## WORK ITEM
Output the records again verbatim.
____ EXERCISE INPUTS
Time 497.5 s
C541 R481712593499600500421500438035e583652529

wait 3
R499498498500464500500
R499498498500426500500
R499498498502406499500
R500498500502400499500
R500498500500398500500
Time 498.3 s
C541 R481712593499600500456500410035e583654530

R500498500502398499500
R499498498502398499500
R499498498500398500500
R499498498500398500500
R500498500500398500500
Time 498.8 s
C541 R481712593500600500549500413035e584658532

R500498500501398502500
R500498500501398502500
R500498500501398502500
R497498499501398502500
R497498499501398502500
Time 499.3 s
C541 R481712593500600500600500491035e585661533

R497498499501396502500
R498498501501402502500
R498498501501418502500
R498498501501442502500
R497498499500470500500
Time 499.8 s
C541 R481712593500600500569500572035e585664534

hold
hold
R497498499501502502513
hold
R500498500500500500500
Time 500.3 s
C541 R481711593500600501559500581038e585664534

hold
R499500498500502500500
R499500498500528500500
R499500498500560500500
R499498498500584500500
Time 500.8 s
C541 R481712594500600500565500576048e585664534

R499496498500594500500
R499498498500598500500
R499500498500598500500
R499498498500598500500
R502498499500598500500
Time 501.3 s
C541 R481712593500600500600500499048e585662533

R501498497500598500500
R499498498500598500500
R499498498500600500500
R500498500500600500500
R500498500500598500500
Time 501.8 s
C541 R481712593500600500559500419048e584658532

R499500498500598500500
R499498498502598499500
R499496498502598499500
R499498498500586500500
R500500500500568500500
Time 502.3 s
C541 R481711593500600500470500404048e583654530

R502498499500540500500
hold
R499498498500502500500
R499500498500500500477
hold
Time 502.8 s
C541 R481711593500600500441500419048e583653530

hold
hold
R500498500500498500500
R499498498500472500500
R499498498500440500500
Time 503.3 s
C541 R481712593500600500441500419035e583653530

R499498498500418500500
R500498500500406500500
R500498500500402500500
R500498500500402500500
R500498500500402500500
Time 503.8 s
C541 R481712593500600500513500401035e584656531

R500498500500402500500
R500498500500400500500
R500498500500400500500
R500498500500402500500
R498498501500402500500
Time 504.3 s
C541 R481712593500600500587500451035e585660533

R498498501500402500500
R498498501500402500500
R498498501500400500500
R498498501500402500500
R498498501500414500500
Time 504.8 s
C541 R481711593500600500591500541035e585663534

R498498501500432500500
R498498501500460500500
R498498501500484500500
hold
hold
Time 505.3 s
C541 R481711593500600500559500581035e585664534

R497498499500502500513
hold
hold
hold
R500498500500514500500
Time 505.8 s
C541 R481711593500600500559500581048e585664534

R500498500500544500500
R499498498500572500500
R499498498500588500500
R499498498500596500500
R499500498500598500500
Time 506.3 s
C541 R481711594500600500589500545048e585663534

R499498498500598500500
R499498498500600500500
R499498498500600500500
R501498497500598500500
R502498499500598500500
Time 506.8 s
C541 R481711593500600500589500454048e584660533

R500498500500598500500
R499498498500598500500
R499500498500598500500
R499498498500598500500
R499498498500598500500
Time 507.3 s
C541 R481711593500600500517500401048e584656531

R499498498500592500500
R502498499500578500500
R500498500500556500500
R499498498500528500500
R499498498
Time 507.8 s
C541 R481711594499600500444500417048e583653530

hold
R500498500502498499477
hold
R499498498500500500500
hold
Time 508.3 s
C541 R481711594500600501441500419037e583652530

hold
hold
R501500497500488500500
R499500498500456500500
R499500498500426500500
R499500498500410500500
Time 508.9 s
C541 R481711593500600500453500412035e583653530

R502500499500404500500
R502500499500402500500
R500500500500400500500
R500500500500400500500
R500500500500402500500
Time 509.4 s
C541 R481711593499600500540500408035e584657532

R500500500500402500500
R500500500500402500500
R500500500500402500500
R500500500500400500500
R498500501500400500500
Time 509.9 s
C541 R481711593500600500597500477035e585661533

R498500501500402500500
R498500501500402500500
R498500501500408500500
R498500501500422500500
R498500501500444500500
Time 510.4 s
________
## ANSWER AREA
Time 497.5 s
C541 R481712593499600500421500438035e583652529

wait 3
R499498498500464500500
R499498498500426500500
R499498498502406499500
R500498500502400499500
R500498500500398500500
Time 498.3 s
C541 R481712593499600500456500410035e583654530

R500498500502398499500
R499498498502398499500
R499498498500398500500
R499498498500398500500
R500498500500398500500
Time 498.8 s
C541 R481712593500600500549500413035e584658532

R500498500501398502500
R500498500501398502500
R500498500501398502500
R497498499501398502500
R497498499501398502500
Time 499.3 s
C541 R481712593500600500600500491035e585661533

R497498499501396502500
R498498501501402502500
R498498501501418502500
R498498501501442502500
R497498499500470500500
Time 499.8 s
C541 R481712593500600500569500572035e585664534

hold
hold
R497498499501502502513
hold
R500498500500500500500
Time 500.3 s
C541 R481711593500600501559500581038e585664534

hold
R499500498500502500500
R499500498500528500500
R499500498500560500500
R499498498500584500500
Time 500.8 s
C541 R481712594500600500565500576048e585664534

R499496498500594500500
R499498498500598500500
R499500498500598500500
R499498498500598500500
R502498499500598500500
Time 501.3 s
C541 R481712593500600500600500499048e585662533

R501498497500598500500
R499498498500598500500
R499498498500600500500
R500498500500600500500
R500498500500598500500
Time 501.8 s
C541 R481712593500600500559500419048e584658532

R499500498500598500500
R499498498502598499500
R499496498502598499500
R499498498500586500500
R500500500500568500500
Time 502.3 s
C541 R481711593500600500470500404048e583654530

R502498499500540500500
hold
R499498498500502500500
R499500498500500500477
hold
Time 502.8 s
C541 R481711593500600500441500419048e583653530

hold
hold
R500498500500498500500
R499498498500472500500
R499498498500440500500
Time 503.3 s
C541 R481712593500600500441500419035e583653530

R499498498500418500500
R500498500500406500500
R500498500500402500500
R500498500500402500500
R500498500500402500500
Time 503.8 s
C541 R481712593500600500513500401035e584656531

R500498500500402500500
R500498500500400500500
R500498500500400500500
R500498500500402500500
R498498501500402500500
Time 504.3 s
C541 R481712593500600500587500451035e585660533

R498498501500402500500
R498498501500402500500
R498498501500400500500
R498498501500402500500
R498498501500414500500
Time 504.8 s
C541 R481711593500600500591500541035e585663534

R498498501500432500500
R498498501500460500500
R498498501500484500500
hold
hold
Time 505.3 s
C541 R481711593500600500559500581035e585664534

R497498499500502500513
hold
hold
hold
R500498500500514500500
Time 505.8 s
C541 R481711593500600500559500581048e585664534

R500498500500544500500
R499498498500572500500
R499498498500588500500
R499498498500596500500
R499500498500598500500
Time 506.3 s
C541 R481711594500600500589500545048e585663534

R499498498500598500500
R499498498500600500500
R499498498500600500500
R501498497500598500500
R502498499500598500500
Time 506.8 s
C541 R481711593500600500589500454048e584660533

R500498500500598500500
R499498498500598500500
R499500498500598500500
R499498498500598500500
R499498498500598500500
Time 507.3 s
C541 R481711593500600500517500401048e584656531

R499498498500592500500
R502498499500578500500
R500498500500556500500
R499498498500528500500
R499498498
Time 507.8 s
C541 R481711594499600500444500417048e583653530

hold
R500498500502498499477
hold
R499498498500500500500
hold
Time 508.3 s
C541 R481711594500600501441500419037e583652530

hold
hold
R501500497500488500500
R499500498500456500500
R499500498500426500500
R499500498500410500500
Time 508.9 s
C541 R481711593500600500453500412035e583653530

R502500499500404500500
R502500499500402500500
R500500500500400500500
R500500500500400500500
R500500500500402500500
Time 509.4 s
C541 R481711593499600500540500408035e584657532

R500500500500402500500
R500500500500402500500
R500500500500402500500
R500500500500400500500
R498500501500400500500
Time 509.9 s
C541 R481711593500600500597500477035e585661533

R498500501500402500500
R498500501500402500500
R498500501500408500500
R498500501500422500500
R498500501500444500500
Time 510.4 s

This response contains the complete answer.